Last month I introduced an octave inversion algorithm that can take any sound recording and flip its octave upside down.  I’d now like to review a few more audio processing tricks I’ve been experimenting with lately: melodization, split-band cross-modulation, time blur, frequency blur, and window-reversal.  I’m not sure each of these techniques is entirely original, but what they share in common—both with each other and with my octave inversion algorithm—is that they’re designed to recast existing recordings into new forms that exaggerate, conceal, or scramble their basic parameters, the idea being to expand our options for playing with bits of audio in a spirit of creative discovery, drawing out potentialities that lurk hidden within them, rather than merely playing them in the usual way.  I’ve coded each of the algorithms described below in MATLAB.  There might be other software out there that could achieve similar effects out of the box, but if so, I don’t know about it.
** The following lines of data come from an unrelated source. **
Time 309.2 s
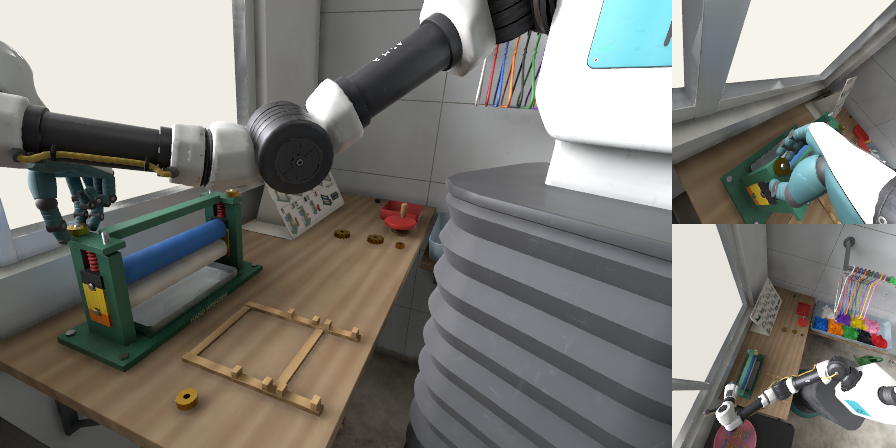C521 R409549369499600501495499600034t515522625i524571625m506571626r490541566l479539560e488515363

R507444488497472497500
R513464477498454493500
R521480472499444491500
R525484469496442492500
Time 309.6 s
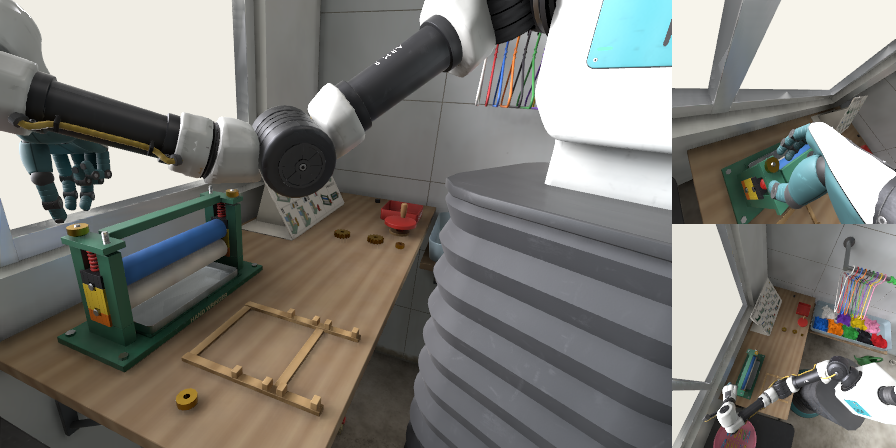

First up is melodization.  I need to tread carefully in explaining what this does.  It would be naïve of me to claim that it can “turn noise into music,” given multiple definitions of noise and nuanced “noise aesthetics” within music itself.  What melodization can do, however, is turn relatively unpitched sounds into clearly pitched ones, making them sound “more musical” in terms of a traditional music-to-noise continuum.  It resembles conventional “noise reduction” in a technical sense, except that it passes signal based on melodic and harmonic criteria rather than on an octave-agnostic noise print.

My melodization algorithm starts by dividing a source recording into a number of frequency bands that repeat at the octave, such that any given frequency and its upper harmonics all fall into the same band.  It then goes through the whole recording segment by segment based on a chosen window size expressed in samples, identifies which frequency bands contain the strongest signal during each segment, and passes them selectively into the output file with a fade-in and fade-out to avoid sharp transitions.  The start and end points of the windows can be immutably fixed—say, at precisely every 10,000 samples—or they can be shifted to correspond to the strongest impulse within each window, with the option to set a threshold for triggering a change.  We can also vary what I call the “passwidth” by passing the whole of each selected band, or half of it, or a tenth, and so on.  The narrower the passwidth, the more strongly sounds become pitched at the expense of timbral detail.  The number of bands to be passed can be adjusted as well; right now, my software allows a range from one to five “notes.”  The scale options I’ve set up are chromatic (12 intervals), pentatonic (5 intervals), quarter tone (24 intervals), eighth tone (48 intervals), major, and minor.  If I choose a major or minor scale, the software rules out certain notes in the chromatic scale corresponding to F major or F minor.  I also provide an optional setting for skipping a specified number of adjacent intervals; for instance, a setting of 1 in a chromatic scale means that if one “note” is selected during a given analysis window, one semitone to either side of it is automatically deselected in the interest of minimizing dissonances.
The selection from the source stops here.